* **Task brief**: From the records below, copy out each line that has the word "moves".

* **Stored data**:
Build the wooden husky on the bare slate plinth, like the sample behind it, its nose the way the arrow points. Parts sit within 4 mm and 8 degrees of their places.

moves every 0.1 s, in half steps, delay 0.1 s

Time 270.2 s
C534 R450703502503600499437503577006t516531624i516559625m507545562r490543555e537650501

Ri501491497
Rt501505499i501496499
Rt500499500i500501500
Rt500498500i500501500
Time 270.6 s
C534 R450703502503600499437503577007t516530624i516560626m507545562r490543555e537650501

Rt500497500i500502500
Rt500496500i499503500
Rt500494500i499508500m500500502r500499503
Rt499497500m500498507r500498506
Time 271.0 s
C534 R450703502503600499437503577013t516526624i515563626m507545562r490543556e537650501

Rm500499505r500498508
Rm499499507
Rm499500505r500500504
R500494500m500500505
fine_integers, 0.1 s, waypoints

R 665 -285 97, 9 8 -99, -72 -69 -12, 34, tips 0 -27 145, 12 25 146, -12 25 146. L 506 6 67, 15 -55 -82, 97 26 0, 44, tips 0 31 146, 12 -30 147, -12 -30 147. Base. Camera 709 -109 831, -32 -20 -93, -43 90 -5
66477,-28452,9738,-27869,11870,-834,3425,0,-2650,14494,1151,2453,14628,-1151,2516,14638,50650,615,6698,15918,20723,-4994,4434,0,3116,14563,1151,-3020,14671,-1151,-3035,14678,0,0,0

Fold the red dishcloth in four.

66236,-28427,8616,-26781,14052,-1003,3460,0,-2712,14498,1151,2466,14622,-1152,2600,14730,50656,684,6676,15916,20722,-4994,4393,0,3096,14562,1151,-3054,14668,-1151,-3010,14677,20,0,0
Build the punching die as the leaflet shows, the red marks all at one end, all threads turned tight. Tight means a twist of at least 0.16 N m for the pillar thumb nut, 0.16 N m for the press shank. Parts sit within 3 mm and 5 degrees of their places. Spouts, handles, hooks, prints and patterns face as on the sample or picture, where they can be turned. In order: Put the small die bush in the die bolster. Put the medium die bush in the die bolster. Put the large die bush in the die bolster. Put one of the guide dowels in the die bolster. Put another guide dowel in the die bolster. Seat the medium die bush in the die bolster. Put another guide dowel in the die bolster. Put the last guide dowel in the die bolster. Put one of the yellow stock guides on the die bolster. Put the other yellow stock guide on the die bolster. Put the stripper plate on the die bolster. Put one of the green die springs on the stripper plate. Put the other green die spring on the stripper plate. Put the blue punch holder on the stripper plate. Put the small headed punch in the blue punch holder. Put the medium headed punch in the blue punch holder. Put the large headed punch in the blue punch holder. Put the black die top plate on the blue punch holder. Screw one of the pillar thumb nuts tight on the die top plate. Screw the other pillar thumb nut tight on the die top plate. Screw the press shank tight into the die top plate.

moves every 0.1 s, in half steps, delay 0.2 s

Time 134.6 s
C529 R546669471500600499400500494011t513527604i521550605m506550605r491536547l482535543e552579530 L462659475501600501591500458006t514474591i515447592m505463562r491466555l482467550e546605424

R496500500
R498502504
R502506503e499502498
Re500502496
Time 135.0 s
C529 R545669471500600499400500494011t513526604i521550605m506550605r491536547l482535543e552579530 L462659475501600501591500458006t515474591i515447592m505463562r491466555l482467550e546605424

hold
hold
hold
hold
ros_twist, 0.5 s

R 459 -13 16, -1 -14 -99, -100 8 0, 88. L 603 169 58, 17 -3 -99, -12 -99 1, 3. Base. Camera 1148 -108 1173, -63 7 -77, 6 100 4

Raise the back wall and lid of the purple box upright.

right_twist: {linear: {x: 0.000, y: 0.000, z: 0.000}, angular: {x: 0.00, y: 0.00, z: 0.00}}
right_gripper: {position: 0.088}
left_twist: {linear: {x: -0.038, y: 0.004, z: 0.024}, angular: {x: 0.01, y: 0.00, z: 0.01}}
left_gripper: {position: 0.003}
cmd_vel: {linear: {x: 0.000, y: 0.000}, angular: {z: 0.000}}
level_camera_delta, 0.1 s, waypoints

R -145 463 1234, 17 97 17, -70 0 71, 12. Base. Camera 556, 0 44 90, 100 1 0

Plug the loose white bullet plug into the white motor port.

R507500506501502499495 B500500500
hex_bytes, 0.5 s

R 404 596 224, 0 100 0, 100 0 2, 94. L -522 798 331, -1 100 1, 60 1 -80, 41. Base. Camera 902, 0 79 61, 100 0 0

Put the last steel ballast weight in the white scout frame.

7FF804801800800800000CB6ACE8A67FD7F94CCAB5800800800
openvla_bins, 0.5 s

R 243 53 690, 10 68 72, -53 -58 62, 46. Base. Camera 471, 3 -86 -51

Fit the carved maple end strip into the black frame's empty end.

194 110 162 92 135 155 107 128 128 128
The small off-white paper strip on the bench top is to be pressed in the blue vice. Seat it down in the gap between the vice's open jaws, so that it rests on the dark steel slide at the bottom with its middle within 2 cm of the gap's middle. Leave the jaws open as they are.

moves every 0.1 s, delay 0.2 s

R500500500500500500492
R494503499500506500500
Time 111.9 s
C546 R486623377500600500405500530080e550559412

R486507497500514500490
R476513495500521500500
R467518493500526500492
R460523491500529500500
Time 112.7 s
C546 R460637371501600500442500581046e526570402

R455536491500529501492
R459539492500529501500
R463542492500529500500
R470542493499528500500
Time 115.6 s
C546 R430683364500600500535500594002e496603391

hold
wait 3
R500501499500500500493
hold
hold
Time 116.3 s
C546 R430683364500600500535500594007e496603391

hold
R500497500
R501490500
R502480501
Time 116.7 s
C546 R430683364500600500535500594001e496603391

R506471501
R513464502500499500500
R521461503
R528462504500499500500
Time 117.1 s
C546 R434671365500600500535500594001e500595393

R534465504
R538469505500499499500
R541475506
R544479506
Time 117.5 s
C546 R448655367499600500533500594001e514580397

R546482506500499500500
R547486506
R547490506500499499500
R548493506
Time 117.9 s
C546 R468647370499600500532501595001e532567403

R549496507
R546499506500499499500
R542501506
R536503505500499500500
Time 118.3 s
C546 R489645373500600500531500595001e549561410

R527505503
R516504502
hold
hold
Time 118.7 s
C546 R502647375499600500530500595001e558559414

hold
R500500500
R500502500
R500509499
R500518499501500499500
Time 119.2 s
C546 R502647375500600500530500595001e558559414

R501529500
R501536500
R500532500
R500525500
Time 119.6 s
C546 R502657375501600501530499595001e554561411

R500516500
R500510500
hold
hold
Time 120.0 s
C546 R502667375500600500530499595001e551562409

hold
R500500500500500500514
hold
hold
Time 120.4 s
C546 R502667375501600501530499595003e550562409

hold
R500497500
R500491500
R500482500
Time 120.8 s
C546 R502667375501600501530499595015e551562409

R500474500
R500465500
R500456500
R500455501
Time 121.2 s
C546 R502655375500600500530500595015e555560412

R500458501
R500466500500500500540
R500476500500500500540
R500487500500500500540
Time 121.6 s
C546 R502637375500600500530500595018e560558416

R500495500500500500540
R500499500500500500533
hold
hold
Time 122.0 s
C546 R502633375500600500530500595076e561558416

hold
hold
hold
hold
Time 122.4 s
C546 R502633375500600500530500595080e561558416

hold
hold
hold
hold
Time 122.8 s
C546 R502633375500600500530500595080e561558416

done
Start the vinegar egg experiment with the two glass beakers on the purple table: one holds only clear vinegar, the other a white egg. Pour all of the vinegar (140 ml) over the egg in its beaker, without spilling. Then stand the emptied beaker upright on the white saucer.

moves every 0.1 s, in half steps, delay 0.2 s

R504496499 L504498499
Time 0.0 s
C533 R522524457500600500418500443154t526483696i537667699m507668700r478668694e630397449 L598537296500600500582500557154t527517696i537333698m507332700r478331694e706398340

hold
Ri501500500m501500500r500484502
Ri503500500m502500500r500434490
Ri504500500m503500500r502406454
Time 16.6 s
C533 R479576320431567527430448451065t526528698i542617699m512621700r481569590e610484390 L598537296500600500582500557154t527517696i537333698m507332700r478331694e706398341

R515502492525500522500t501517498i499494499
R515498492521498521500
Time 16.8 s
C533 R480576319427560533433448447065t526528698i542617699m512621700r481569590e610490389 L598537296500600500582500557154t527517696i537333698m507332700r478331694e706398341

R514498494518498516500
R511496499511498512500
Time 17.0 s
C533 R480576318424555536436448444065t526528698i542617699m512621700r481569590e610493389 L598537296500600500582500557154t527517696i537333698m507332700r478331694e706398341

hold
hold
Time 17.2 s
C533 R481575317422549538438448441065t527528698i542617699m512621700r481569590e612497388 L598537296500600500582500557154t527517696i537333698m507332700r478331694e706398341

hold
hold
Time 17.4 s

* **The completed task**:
moves every 0.1 s, in half steps, delay 0.1 s
moves every 0.1 s, in half steps, delay 0.2 s
moves every 0.1 s, delay 0.2 s
moves every 0.1 s, in half steps, delay 0.2 s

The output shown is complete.